Author : Randall Kennedy
Publisher : Pantheon
Page : 529 pages
File Size : 46,31 MB
Release : 2021-09-07
Category : Social Science
ISBN : 0593316045
A NEW YORK TIMES NOTABLE BOOK OF THE YEAR • A collection of provocative essays exploring the key social justice issues of our time—from George Floyd to antiracism to inequality and the Supreme Court. Kennedy is "among the most incisive American commentators on race" (The New York Times). Informed by sharpness of observation and often courting controversy, deep fellow feeling, decency, and wit, Say It Loud! includes: The George Floyd Moment: Promise and Peril • Isabel Wilkerson, the Election of 2020, and Racial Caste • The Princeton Ultimatum: Antiracism Gone Awry • The Constitutional Roots of “Birtherism” • Inequality and the Supreme Court • “Nigger”: The Strange Career Continues • Frederick Douglass: Everyone’s Hero • Remembering Thurgood Marshall • Why Clarence Thomas Ought to Be Ostracized • The Politics of Black Respectability • Policing Racial Solidarity In each essay, Kennedy is mindful of complexity, ambivalence, and paradox, and he is always stirring and enlightening.

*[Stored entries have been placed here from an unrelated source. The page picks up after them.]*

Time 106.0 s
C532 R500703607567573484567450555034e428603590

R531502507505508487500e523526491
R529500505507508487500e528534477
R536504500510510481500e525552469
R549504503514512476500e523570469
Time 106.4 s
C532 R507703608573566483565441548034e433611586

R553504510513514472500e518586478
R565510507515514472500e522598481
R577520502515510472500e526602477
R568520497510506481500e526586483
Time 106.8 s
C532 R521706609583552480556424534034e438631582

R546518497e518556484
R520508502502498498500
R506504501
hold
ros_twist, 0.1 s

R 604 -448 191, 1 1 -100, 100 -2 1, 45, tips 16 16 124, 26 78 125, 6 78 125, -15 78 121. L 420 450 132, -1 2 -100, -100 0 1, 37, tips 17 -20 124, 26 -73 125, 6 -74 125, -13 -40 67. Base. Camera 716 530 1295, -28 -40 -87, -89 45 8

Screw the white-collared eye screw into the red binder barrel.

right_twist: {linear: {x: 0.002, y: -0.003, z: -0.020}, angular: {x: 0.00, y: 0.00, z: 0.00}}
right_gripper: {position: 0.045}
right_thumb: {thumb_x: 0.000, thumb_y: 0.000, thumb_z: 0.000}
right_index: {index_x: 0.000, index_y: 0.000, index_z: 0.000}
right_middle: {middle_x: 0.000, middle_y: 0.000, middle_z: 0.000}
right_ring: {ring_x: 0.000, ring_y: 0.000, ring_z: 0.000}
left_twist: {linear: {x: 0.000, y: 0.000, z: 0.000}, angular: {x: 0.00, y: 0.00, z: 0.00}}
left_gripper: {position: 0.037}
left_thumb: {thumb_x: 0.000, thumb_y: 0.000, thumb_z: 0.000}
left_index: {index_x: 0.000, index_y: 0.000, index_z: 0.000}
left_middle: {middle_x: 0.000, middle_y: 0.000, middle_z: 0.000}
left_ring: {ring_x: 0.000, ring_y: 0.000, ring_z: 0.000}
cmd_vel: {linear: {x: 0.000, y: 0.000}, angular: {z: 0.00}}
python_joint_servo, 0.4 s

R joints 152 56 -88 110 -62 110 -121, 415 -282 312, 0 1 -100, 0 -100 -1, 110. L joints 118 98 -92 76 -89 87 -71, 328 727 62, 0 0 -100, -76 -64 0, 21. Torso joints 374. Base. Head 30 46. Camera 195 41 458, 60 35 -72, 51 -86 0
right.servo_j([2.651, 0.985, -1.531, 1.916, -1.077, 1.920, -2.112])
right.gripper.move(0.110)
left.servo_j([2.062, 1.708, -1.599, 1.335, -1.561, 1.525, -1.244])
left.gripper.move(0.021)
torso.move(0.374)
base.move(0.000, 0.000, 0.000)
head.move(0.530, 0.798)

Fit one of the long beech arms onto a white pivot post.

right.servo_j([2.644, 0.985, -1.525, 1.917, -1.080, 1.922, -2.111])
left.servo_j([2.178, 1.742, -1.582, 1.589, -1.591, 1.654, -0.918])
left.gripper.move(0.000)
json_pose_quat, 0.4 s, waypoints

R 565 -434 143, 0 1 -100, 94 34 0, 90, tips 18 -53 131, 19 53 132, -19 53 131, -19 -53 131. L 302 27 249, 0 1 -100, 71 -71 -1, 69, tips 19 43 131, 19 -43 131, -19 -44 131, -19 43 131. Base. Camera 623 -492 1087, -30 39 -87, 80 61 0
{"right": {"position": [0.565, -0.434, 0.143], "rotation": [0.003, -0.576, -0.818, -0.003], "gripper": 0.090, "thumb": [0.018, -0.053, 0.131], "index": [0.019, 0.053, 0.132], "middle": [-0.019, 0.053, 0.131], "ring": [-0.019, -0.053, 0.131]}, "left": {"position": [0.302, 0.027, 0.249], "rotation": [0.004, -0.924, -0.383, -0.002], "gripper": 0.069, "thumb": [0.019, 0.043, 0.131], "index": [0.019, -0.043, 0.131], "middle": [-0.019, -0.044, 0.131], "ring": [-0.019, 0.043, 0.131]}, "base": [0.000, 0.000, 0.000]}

Say It Loud! is a wide-ranging summa of Randall Kennedy’s thought on the realities and imaginaries of race in America.
Author : Wayne Munson
Publisher : Temple University Press
Page : 229 pages
File Size : 41,10 MB
Release : 2010-06-29
Category : Performing Arts
ISBN : 1439904286
The postmodern phenomenon of the talkshow and its place in American culture.
Author : Carolyn Taylor
Publisher : Random House
Page : 301 pages
File Size : 44,95 MB
Release : 2015-09-24
Category : Business & Economics
ISBN : 1473535859
A new, fully revised edition. The culture of an organisation can mean the difference between success and failure. Leaders cast long shadows, and if you want to change the culture you have to walk the talk. This book shows you how. Walking the Talk covers everything from measuring corporate culture to changing people's behaviour (including your own) and describes in detail six archetypes of company culture: Achievement, Customer-Centric, One-Team, Innovative, People-First and Greater-Good. Packed with fascinating examples and case histories, and drawing extensively on Carolyn Taylor's twenty years' experience of building great cultures, it will give you the confidence to build a culture of success in your own organisation.